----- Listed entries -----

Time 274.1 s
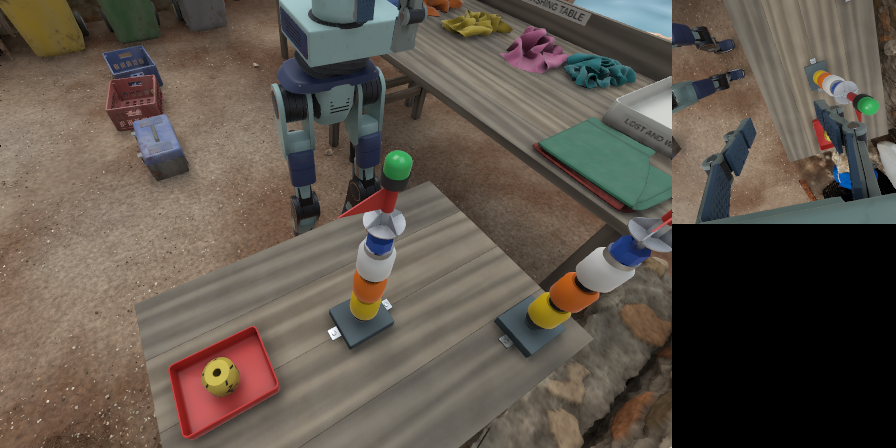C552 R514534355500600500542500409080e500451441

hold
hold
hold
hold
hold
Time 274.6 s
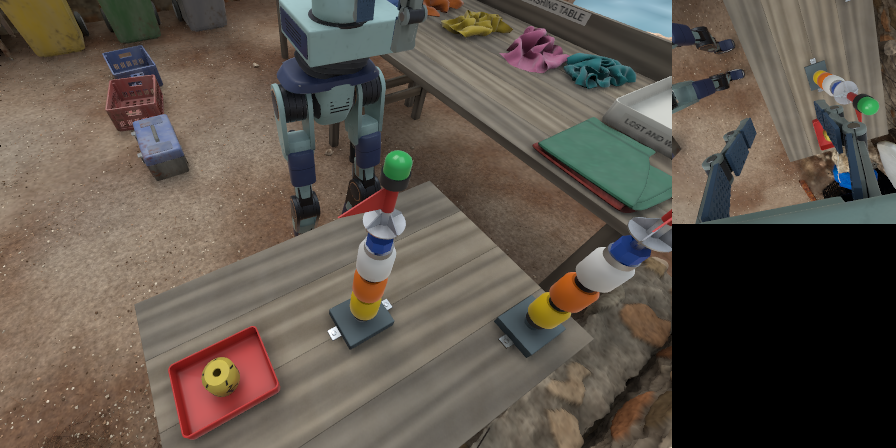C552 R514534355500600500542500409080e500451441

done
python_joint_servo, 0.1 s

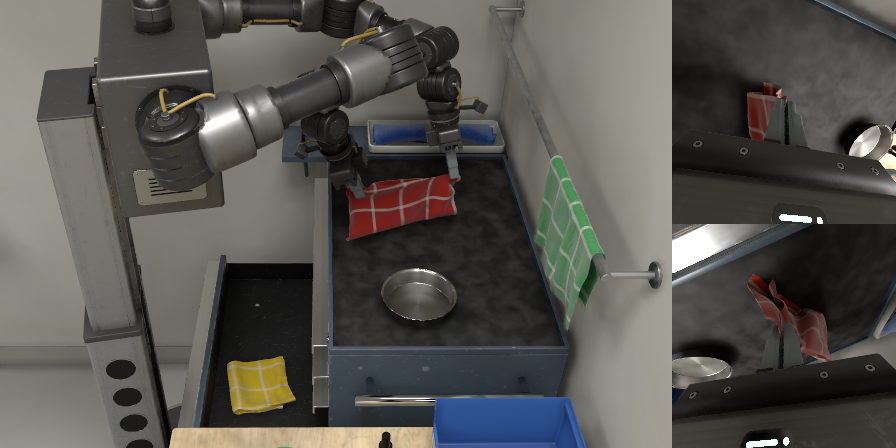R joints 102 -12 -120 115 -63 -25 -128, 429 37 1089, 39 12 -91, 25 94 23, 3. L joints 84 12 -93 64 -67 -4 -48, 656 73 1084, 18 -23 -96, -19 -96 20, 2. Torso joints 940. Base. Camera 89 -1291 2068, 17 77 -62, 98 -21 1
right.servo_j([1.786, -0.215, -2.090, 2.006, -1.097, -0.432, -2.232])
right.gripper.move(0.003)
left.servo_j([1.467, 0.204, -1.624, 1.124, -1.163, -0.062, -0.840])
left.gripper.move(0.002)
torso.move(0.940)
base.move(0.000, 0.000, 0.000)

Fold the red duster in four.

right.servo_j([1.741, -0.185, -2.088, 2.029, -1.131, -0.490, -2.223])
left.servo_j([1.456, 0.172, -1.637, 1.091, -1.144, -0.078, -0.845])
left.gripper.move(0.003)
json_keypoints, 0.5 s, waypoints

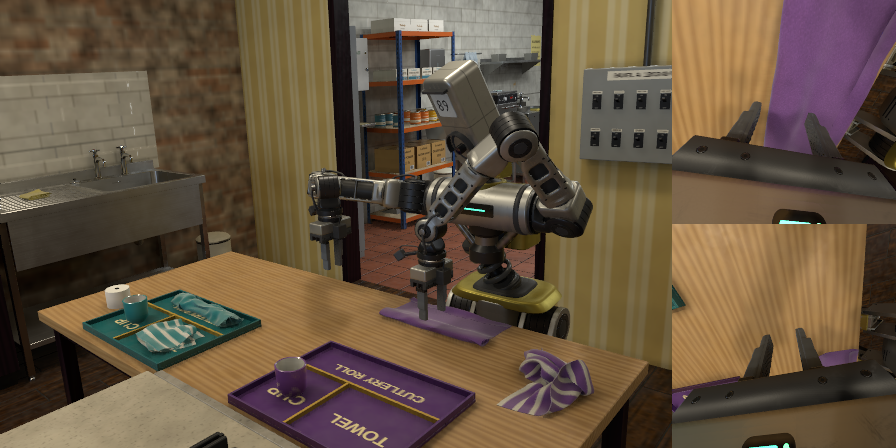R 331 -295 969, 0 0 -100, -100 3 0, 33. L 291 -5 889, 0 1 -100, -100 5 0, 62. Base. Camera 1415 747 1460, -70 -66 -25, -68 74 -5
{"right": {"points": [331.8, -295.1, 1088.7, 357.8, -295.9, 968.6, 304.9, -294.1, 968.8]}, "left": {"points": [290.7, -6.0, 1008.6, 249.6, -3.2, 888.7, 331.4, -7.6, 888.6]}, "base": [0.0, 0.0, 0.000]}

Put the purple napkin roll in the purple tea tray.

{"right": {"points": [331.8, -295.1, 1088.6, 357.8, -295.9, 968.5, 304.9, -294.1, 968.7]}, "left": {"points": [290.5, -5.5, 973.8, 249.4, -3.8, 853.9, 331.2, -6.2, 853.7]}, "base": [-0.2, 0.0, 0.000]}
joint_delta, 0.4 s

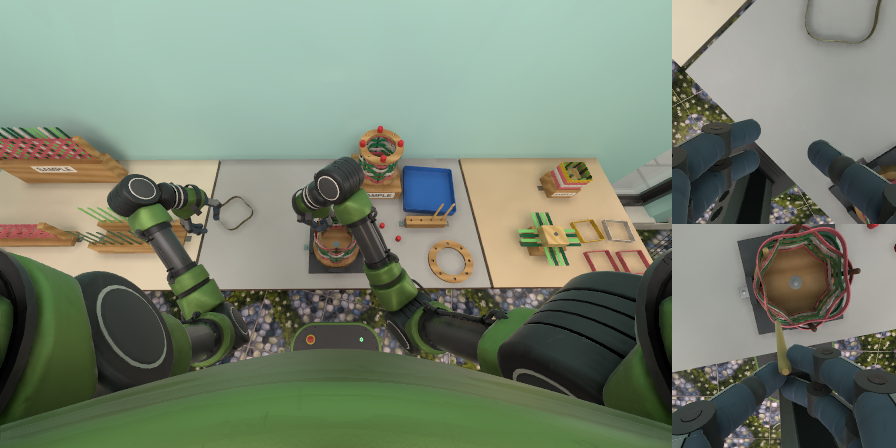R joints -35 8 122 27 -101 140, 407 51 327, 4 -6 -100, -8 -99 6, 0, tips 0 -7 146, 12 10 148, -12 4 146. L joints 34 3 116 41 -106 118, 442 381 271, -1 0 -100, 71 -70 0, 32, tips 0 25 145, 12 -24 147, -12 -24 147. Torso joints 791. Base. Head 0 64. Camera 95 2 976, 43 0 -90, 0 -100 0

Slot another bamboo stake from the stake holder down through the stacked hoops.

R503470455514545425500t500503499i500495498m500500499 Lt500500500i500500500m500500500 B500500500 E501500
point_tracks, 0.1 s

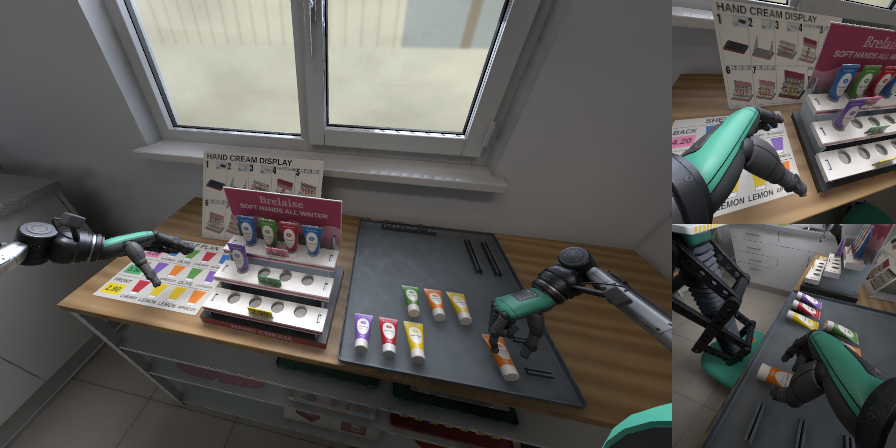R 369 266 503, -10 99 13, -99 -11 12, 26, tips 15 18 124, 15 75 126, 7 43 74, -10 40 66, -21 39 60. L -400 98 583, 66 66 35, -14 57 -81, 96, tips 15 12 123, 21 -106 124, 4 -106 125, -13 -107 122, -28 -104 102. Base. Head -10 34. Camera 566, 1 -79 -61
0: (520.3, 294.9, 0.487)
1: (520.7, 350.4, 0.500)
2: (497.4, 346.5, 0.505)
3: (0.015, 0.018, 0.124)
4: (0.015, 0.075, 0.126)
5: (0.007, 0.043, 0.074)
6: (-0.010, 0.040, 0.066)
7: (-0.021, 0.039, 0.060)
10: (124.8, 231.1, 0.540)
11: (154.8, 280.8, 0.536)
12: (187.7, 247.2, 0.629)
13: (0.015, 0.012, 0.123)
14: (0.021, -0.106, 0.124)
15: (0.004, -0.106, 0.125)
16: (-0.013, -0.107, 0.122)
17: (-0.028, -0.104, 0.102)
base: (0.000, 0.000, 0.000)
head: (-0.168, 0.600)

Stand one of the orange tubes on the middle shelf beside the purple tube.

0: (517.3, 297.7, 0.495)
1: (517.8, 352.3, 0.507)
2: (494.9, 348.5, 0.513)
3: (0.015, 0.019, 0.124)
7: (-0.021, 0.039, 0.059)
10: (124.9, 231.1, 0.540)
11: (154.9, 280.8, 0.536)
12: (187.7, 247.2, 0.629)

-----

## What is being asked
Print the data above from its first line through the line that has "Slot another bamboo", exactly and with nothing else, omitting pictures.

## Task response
Time 274.1 s
C552 R514534355500600500542500409080e500451441

hold
hold
hold
hold
hold
Time 274.6 s
C552 R514534355500600500542500409080e500451441

done
python_joint_servo, 0.1 s

R joints 102 -12 -120 115 -63 -25 -128, 429 37 1089, 39 12 -91, 25 94 23, 3. L joints 84 12 -93 64 -67 -4 -48, 656 73 1084, 18 -23 -96, -19 -96 20, 2. Torso joints 940. Base. Camera 89 -1291 2068, 17 77 -62, 98 -21 1
right.servo_j([1.786, -0.215, -2.090, 2.006, -1.097, -0.432, -2.232])
right.gripper.move(0.003)
left.servo_j([1.467, 0.204, -1.624, 1.124, -1.163, -0.062, -0.840])
left.gripper.move(0.002)
torso.move(0.940)
base.move(0.000, 0.000, 0.000)

Fold the red duster in four.

right.servo_j([1.741, -0.185, -2.088, 2.029, -1.131, -0.490, -2.223])
left.servo_j([1.456, 0.172, -1.637, 1.091, -1.144, -0.078, -0.845])
left.gripper.move(0.003)
json_keypoints, 0.5 s, waypoints

R 331 -295 969, 0 0 -100, -100 3 0, 33. L 291 -5 889, 0 1 -100, -100 5 0, 62. Base. Camera 1415 747 1460, -70 -66 -25, -68 74 -5
{"right": {"points": [331.8, -295.1, 1088.7, 357.8, -295.9, 968.6, 304.9, -294.1, 968.8]}, "left": {"points": [290.7, -6.0, 1008.6, 249.6, -3.2, 888.7, 331.4, -7.6, 888.6]}, "base": [0.0, 0.0, 0.000]}

Put the purple napkin roll in the purple tea tray.

{"right": {"points": [331.8, -295.1, 1088.6, 357.8, -295.9, 968.5, 304.9, -294.1, 968.7]}, "left": {"points": [290.5, -5.5, 973.8, 249.4, -3.8, 853.9, 331.2, -6.2, 853.7]}, "base": [-0.2, 0.0, 0.000]}
joint_delta, 0.4 s

R joints -35 8 122 27 -101 140, 407 51 327, 4 -6 -100, -8 -99 6, 0, tips 0 -7 146, 12 10 148, -12 4 146. L joints 34 3 116 41 -106 118, 442 381 271, -1 0 -100, 71 -70 0, 32, tips 0 25 145, 12 -24 147, -12 -24 147. Torso joints 791. Base. Head 0 64. Camera 95 2 976, 43 0 -90, 0 -100 0

Slot another bamboo stake from the stake holder down through the stacked hoops.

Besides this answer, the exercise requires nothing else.